//DerbyCon 2011 Wrap-Up

Since DerbyCon is brand new this year, and in case you weren’t aware of what it is, I thought I’d drop some of my notes on the conference and presentations overall.  First, it is at a decent time during the year given the spacing between the various cons.  It also runs over a weekend, so even those who don’t get “approval” to go to this can simply take a day off and hit the conference from Friday through Sunday.  Louisville as a location is also great for those of us heading in from Chicago or the Midwest as driving or a cheap SWA flight makes it fairly easy to get to.  There are also plenty of hotels around the area of the conference (held at the Hyatt) in case you have points at one of the competing chains you’d like to use for a free room.  It is also right down the street from 4^th Street Live and pretty well located in terms of finding food and drinks after the talks.

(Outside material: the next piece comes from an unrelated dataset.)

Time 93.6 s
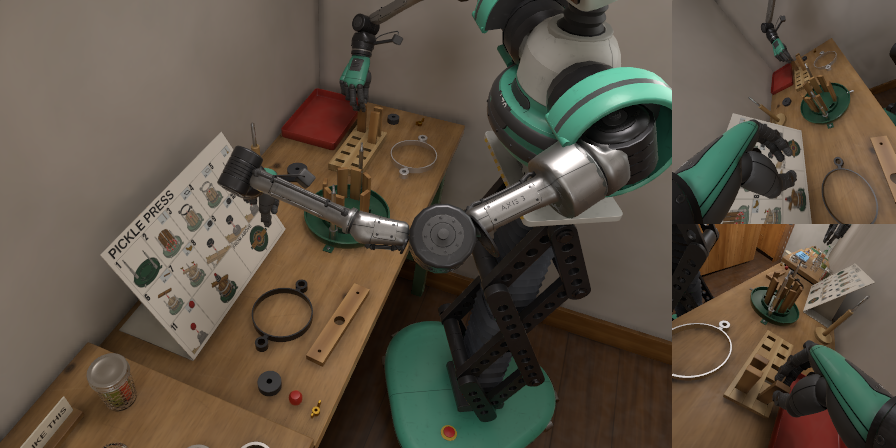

All right, enough about where and when it is.  Let’s get on to the talks and conference itself.  The conference features some training tracks (evenings) as well as presentations throughout the day.  The nice thing is at the end of the first day the conference starts to split into tracks and continues this way until the conference ends.  While I like that format I didn’t see a theme to the tracks like you do at Defcon, which unfortunately means I’m torn between two different talks at the same time as the content is interesting and along the same path.  The talks I did attend were very good for the most part and I took at least one new thing away from each session (a new tool, technique, thought, etc.).

In addition to the talks there were quite a few training courses.  They range from physical security and social engineering topics to Metasploit and Windows exploit development.  While these did run in the evening they also overlapped with the end of the day presentations, which would make it difficult to do both unless you go into the con knowing you’re missing talks you may like to see.  Beyond training there was a movie theatre setup playing movies all hackers love, a lock pick and hardware village, and the usual CTF competition.  There were also vendors, but the space was somewhat limited so there weren’t too many…I did enjoy the book vendors as you generally don’t get to “see” the books covering security topics in a book store anymore.

All in all you’d never guess this was a 1^st year conference given the content, speakers, AV, and attendance.  I didn’t see any issues (short of the lack of space in some rooms).  Things that would be an improvement for next year according to me would be:

1. Have some “theme” to the tracks…such as exploit development, social engineering/hardware hacks, new projects/tools…just some thoughts.
2. Training should start a day early and continue in the evenings after the presentation are over, or two days prior and not overlap the presentations.
3. Location is good, but the rooms are a bit tight for some of the talks.  I’ve always guessed that if you spaced the chairs out slightly (or left more standing room at the back) that more people would fit.  Those chairs are closer together than airline seats and people sit every other chair for the most part.
4. Vendors?  I’m assuming that comes along with time as the conference is just starting.  It would be nice to see more vendors to help offset the costs (or possibly pay for a larger space like the conference center down the street).
5. Stop giving out bags.  No one wants them and they end up being thrown away.  All I need is a conference schedule and a badge to get in.  Speaking of, posting the talks, rooms, and times in a central spot would be nice as well.  It was done on Saturday by each individual room but I didn’t see the sheets up near the rooms on Sunday.

Despite all of these improvement ideas I’m definitely going back next year.